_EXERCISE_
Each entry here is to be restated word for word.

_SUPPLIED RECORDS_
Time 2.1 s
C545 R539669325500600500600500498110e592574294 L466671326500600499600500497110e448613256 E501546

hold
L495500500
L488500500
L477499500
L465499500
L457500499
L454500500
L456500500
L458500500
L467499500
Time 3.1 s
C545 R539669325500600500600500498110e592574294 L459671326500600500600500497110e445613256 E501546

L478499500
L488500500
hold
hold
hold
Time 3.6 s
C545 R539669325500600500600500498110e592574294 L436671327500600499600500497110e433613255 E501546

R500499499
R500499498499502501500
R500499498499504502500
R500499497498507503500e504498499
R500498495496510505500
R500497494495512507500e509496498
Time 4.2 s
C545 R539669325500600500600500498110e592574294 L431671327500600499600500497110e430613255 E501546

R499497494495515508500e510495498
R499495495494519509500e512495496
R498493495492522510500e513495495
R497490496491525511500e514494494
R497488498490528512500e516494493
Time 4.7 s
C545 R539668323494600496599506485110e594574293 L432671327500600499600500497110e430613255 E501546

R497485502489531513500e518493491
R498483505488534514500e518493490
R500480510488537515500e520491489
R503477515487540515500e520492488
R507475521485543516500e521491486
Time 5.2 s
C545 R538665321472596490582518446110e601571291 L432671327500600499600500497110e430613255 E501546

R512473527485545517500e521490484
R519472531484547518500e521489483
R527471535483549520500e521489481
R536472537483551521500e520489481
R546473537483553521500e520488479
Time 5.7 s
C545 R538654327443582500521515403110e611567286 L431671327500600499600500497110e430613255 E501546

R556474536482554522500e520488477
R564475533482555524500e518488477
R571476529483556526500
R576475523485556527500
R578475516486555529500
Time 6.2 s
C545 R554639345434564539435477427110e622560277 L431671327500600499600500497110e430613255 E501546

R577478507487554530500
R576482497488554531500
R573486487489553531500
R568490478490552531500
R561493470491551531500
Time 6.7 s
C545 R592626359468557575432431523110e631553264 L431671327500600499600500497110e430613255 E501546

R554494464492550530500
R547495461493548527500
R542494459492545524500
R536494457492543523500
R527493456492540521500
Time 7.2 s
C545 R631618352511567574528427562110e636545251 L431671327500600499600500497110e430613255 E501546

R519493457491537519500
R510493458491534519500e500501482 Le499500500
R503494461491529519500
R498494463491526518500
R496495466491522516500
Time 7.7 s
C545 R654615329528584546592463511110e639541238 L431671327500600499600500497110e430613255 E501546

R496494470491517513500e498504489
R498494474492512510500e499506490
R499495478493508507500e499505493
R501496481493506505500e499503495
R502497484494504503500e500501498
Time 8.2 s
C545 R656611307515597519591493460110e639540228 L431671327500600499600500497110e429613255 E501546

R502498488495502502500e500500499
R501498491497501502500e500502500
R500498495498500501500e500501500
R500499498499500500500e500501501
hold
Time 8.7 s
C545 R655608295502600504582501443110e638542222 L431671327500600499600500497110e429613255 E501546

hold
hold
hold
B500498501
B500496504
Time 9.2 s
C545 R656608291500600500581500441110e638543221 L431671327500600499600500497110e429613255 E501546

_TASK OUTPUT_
Time 2.1 s
C545 R539669325500600500600500498110e592574294 L466671326500600499600500497110e448613256 E501546

hold
L495500500
L488500500
L477499500
L465499500
L457500499
L454500500
L456500500
L458500500
L467499500
Time 3.1 s
C545 R539669325500600500600500498110e592574294 L459671326500600500600500497110e445613256 E501546

L478499500
L488500500
hold
hold
hold
Time 3.6 s
C545 R539669325500600500600500498110e592574294 L436671327500600499600500497110e433613255 E501546

R500499499
R500499498499502501500
R500499498499504502500
R500499497498507503500e504498499
R500498495496510505500
R500497494495512507500e509496498
Time 4.2 s
C545 R539669325500600500600500498110e592574294 L431671327500600499600500497110e430613255 E501546

R499497494495515508500e510495498
R499495495494519509500e512495496
R498493495492522510500e513495495
R497490496491525511500e514494494
R497488498490528512500e516494493
Time 4.7 s
C545 R539668323494600496599506485110e594574293 L432671327500600499600500497110e430613255 E501546

R497485502489531513500e518493491
R498483505488534514500e518493490
R500480510488537515500e520491489
R503477515487540515500e520492488
R507475521485543516500e521491486
Time 5.2 s
C545 R538665321472596490582518446110e601571291 L432671327500600499600500497110e430613255 E501546

R512473527485545517500e521490484
R519472531484547518500e521489483
R527471535483549520500e521489481
R536472537483551521500e520489481
R546473537483553521500e520488479
Time 5.7 s
C545 R538654327443582500521515403110e611567286 L431671327500600499600500497110e430613255 E501546

R556474536482554522500e520488477
R564475533482555524500e518488477
R571476529483556526500
R576475523485556527500
R578475516486555529500
Time 6.2 s
C545 R554639345434564539435477427110e622560277 L431671327500600499600500497110e430613255 E501546

R577478507487554530500
R576482497488554531500
R573486487489553531500
R568490478490552531500
R561493470491551531500
Time 6.7 s
C545 R592626359468557575432431523110e631553264 L431671327500600499600500497110e430613255 E501546

R554494464492550530500
R547495461493548527500
R542494459492545524500
R536494457492543523500
R527493456492540521500
Time 7.2 s
C545 R631618352511567574528427562110e636545251 L431671327500600499600500497110e430613255 E501546

R519493457491537519500
R510493458491534519500e500501482 Le499500500
R503494461491529519500
R498494463491526518500
R496495466491522516500
Time 7.7 s
C545 R654615329528584546592463511110e639541238 L431671327500600499600500497110e430613255 E501546

R496494470491517513500e498504489
R498494474492512510500e499506490
R499495478493508507500e499505493
R501496481493506505500e499503495
R502497484494504503500e500501498
Time 8.2 s
C545 R656611307515597519591493460110e639540228 L431671327500600499600500497110e429613255 E501546

R502498488495502502500e500500499
R501498491497501502500e500502500
R500498495498500501500e500501500
R500499498499500500500e500501501
hold
Time 8.7 s
C545 R655608295502600504582501443110e638542222 L431671327500600499600500497110e429613255 E501546

hold
hold
hold
B500498501
B500496504
Time 9.2 s
C545 R656608291500600500581500441110e638543221 L431671327500600499600500497110e429613255 E501546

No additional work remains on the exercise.